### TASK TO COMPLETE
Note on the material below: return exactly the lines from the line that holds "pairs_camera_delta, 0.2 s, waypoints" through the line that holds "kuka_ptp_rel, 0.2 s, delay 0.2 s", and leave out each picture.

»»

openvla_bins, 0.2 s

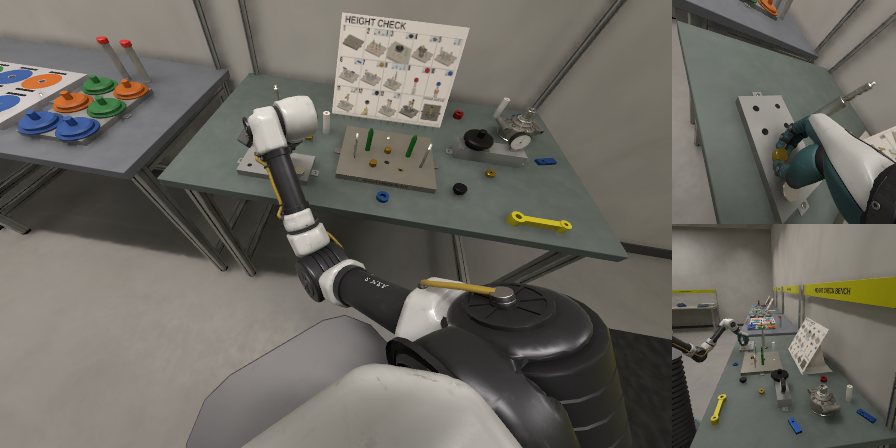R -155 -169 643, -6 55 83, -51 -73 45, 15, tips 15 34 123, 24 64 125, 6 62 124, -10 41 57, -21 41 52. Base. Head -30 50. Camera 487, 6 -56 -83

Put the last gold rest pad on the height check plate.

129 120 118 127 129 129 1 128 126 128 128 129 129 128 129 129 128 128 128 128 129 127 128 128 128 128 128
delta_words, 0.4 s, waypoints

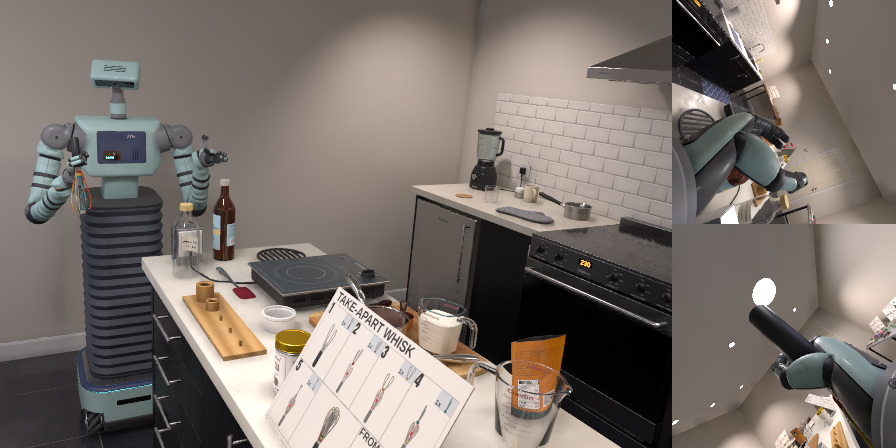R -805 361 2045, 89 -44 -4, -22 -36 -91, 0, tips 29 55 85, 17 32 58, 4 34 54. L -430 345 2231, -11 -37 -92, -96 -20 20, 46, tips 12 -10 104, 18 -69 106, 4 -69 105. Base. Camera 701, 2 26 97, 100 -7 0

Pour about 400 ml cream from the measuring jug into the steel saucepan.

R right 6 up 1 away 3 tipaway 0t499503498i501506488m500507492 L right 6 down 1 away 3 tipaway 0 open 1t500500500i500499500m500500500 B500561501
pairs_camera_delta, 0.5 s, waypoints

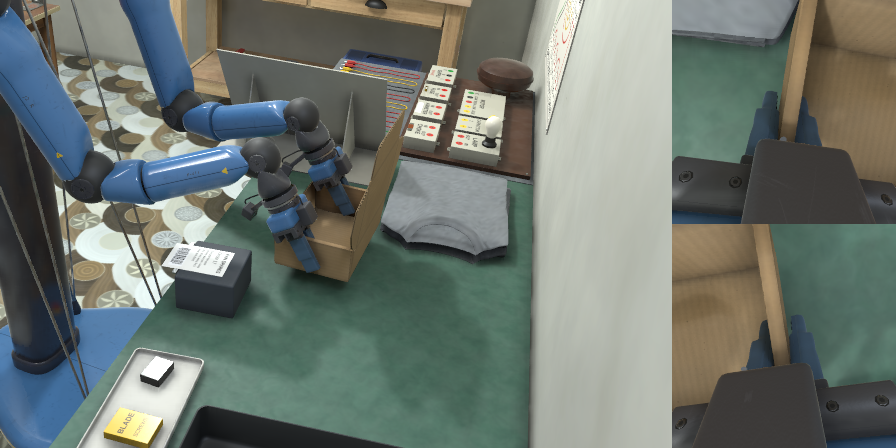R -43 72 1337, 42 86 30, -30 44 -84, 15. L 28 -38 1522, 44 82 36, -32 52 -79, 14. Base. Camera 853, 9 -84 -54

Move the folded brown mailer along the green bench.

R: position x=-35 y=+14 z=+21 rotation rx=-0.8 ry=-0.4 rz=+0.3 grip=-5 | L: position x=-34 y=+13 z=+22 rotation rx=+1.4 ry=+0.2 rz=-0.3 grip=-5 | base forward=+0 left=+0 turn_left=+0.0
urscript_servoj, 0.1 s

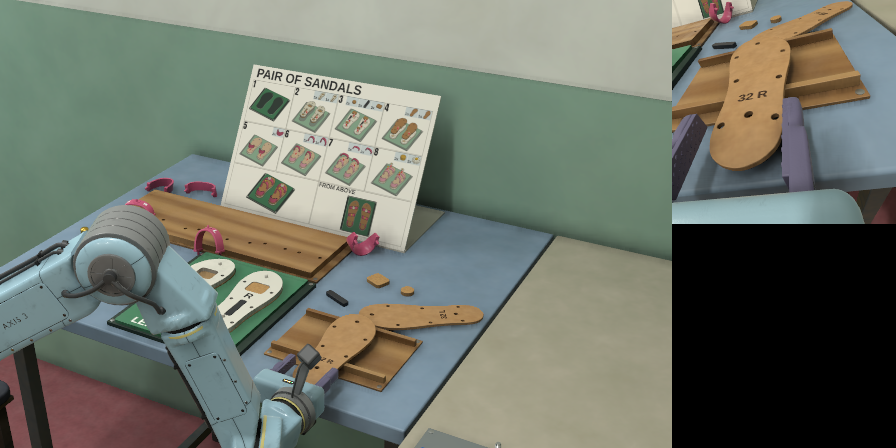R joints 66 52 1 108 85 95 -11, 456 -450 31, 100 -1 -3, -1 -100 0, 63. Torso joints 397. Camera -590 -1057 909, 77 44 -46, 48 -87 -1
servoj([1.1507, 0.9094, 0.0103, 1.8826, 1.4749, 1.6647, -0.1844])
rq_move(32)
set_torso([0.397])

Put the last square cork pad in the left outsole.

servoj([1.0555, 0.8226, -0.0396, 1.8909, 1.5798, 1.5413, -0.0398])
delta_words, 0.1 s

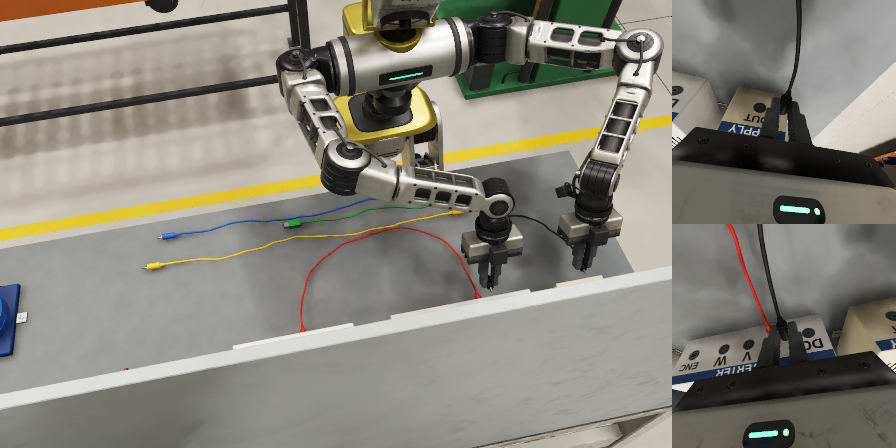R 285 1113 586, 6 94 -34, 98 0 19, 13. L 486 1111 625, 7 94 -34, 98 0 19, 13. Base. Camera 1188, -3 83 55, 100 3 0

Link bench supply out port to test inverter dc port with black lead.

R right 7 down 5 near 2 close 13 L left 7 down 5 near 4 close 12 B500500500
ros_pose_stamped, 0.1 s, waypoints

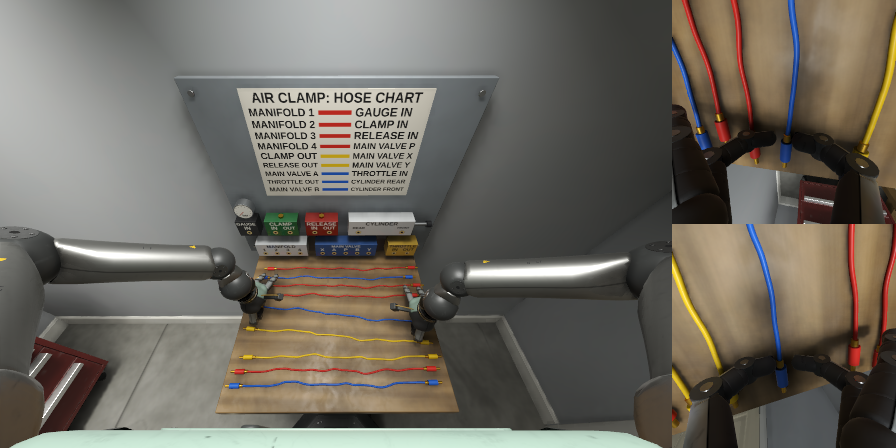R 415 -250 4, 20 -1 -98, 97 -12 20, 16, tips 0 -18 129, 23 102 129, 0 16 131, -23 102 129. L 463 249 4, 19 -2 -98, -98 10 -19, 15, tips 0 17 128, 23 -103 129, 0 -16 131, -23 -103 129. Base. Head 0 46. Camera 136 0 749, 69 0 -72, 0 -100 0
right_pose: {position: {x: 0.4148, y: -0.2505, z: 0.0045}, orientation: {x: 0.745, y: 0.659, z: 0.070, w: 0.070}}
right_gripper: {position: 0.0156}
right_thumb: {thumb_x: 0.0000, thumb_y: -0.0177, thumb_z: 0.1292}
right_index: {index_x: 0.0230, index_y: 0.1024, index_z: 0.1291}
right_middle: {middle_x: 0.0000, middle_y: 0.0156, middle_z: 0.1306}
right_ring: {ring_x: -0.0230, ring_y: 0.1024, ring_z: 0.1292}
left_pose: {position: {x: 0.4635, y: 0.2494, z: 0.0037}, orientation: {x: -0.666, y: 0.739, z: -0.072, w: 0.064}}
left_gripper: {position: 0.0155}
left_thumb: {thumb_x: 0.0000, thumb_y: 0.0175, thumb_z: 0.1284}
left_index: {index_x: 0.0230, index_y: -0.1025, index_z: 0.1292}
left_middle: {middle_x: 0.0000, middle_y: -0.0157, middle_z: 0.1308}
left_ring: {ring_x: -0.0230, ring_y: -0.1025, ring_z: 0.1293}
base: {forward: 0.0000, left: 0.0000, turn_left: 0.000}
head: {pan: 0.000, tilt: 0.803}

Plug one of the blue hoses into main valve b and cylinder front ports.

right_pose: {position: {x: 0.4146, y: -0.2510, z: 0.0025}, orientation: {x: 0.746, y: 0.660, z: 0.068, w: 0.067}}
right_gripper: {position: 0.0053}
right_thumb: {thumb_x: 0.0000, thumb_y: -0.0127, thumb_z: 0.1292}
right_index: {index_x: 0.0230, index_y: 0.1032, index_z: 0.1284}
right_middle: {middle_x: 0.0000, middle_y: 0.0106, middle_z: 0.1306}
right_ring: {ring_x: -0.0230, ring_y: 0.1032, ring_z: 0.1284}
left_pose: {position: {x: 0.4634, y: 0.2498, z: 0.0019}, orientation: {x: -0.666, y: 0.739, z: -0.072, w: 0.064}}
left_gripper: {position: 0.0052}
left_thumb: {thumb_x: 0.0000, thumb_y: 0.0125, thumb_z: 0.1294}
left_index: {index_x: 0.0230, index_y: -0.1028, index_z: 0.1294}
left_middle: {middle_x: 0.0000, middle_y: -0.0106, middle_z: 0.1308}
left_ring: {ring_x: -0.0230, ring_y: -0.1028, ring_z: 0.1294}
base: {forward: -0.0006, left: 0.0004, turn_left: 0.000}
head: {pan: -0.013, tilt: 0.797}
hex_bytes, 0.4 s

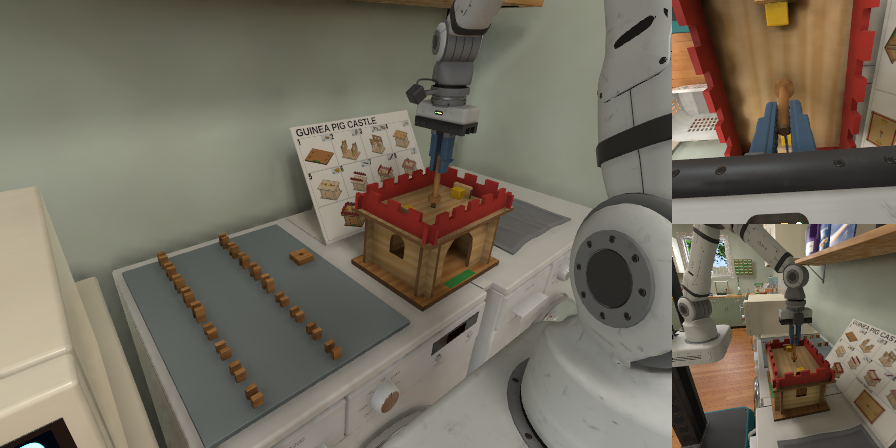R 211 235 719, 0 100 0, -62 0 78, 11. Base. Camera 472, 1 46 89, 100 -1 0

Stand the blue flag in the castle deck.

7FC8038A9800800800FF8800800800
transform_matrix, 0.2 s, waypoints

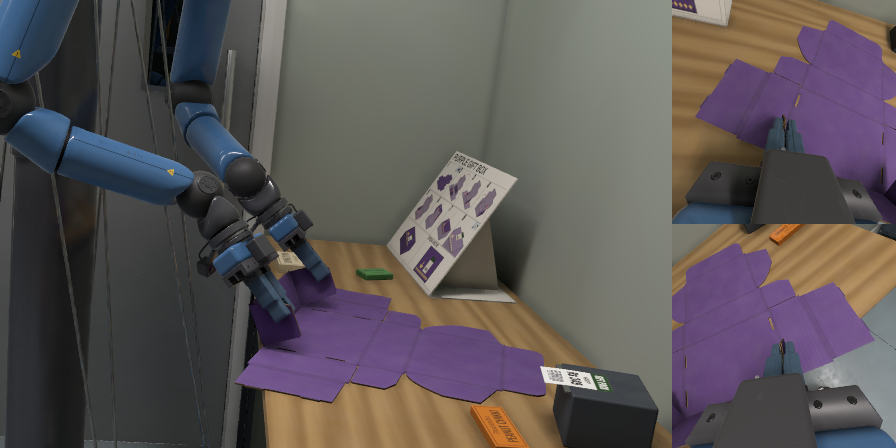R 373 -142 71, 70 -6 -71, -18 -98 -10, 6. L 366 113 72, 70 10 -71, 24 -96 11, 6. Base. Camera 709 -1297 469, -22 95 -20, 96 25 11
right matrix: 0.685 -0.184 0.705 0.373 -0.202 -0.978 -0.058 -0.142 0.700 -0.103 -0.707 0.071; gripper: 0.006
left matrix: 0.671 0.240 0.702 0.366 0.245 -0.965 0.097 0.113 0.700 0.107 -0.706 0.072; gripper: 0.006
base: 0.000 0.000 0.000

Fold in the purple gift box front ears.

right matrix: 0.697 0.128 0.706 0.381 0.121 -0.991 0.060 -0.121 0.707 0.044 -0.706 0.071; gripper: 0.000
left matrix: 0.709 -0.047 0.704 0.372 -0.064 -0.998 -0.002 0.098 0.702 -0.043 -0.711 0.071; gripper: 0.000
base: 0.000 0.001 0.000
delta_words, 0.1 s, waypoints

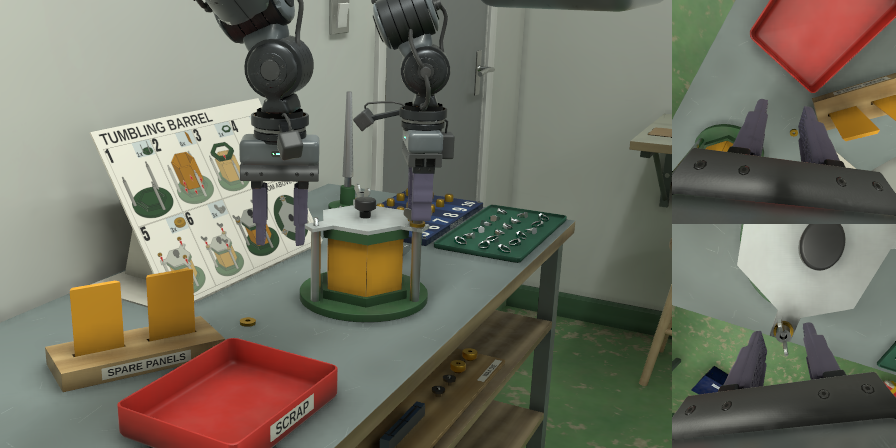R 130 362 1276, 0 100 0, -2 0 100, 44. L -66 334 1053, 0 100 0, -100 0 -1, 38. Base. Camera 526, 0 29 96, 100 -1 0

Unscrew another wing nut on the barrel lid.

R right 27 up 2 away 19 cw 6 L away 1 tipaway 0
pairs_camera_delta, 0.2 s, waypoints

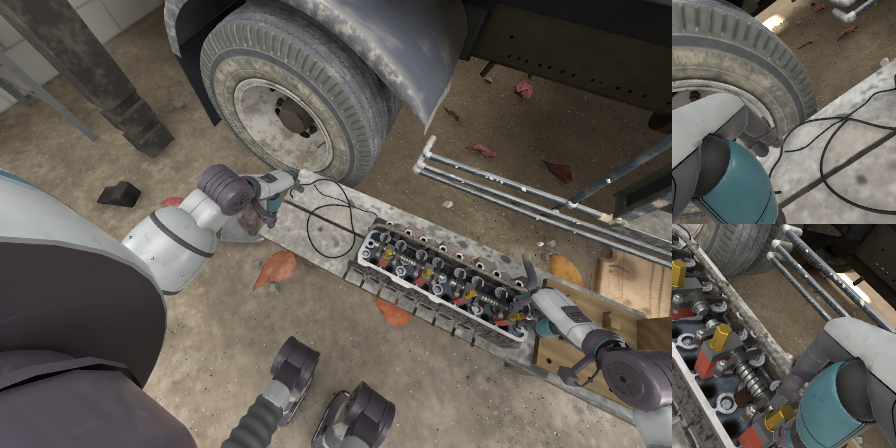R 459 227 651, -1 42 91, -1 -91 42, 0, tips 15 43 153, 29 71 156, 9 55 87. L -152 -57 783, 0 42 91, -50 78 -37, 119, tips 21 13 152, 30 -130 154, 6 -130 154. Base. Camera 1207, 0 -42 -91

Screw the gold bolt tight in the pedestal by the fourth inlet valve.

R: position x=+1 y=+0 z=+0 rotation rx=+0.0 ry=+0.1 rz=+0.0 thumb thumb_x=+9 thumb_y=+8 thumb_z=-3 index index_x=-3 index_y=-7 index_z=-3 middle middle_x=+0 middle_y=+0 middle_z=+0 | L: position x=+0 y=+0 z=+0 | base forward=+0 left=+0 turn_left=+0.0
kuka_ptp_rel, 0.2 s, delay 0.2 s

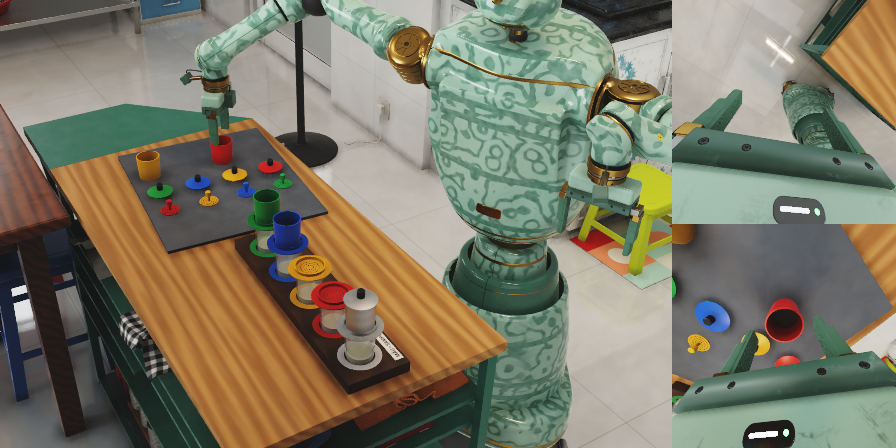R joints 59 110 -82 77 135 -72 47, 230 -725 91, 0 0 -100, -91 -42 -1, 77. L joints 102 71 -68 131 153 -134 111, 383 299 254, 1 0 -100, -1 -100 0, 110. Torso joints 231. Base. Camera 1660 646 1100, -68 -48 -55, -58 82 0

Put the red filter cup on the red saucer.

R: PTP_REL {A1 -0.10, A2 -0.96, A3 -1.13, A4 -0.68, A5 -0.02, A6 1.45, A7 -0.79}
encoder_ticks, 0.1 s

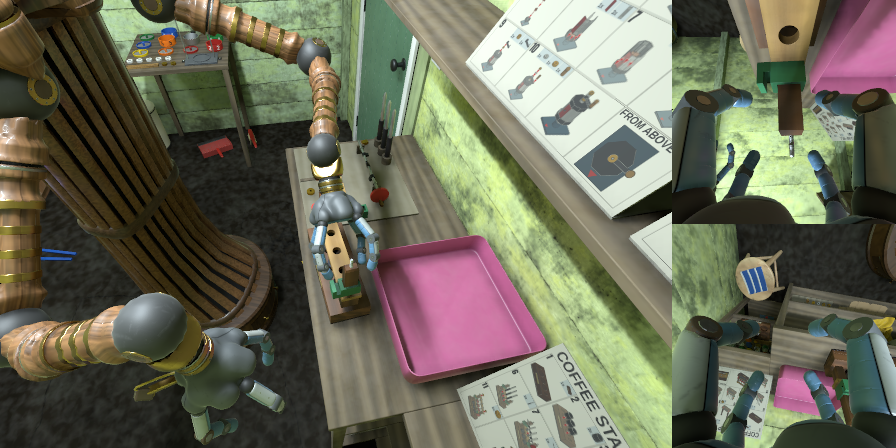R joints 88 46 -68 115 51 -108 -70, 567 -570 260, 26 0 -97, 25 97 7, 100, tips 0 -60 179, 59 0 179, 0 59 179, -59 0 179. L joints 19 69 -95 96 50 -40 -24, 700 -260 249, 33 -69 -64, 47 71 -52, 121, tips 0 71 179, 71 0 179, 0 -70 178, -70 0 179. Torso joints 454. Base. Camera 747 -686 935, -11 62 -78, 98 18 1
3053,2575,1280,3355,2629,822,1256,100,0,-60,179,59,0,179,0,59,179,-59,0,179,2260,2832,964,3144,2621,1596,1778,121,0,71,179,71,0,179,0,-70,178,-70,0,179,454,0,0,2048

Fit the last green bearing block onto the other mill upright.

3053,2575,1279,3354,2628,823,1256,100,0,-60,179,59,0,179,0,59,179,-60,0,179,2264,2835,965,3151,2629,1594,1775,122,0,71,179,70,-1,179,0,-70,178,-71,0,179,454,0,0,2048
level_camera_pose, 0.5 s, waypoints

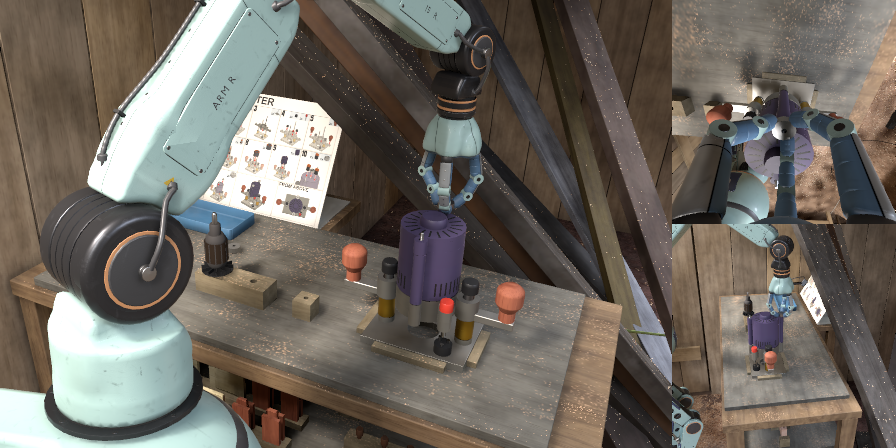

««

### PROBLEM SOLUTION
pairs_camera_delta, 0.2 s, waypoints

R 459 227 651, -1 42 91, -1 -91 42, 0, tips 15 43 153, 29 71 156, 9 55 87. L -152 -57 783, 0 42 91, -50 78 -37, 119, tips 21 13 152, 30 -130 154, 6 -130 154. Base. Camera 1207, 0 -42 -91

Screw the gold bolt tight in the pedestal by the fourth inlet valve.

R: position x=+1 y=+0 z=+0 rotation rx=+0.0 ry=+0.1 rz=+0.0 thumb thumb_x=+9 thumb_y=+8 thumb_z=-3 index index_x=-3 index_y=-7 index_z=-3 middle middle_x=+0 middle_y=+0 middle_z=+0 | L: position x=+0 y=+0 z=+0 | base forward=+0 left=+0 turn_left=+0.0
kuka_ptp_rel, 0.2 s, delay 0.2 s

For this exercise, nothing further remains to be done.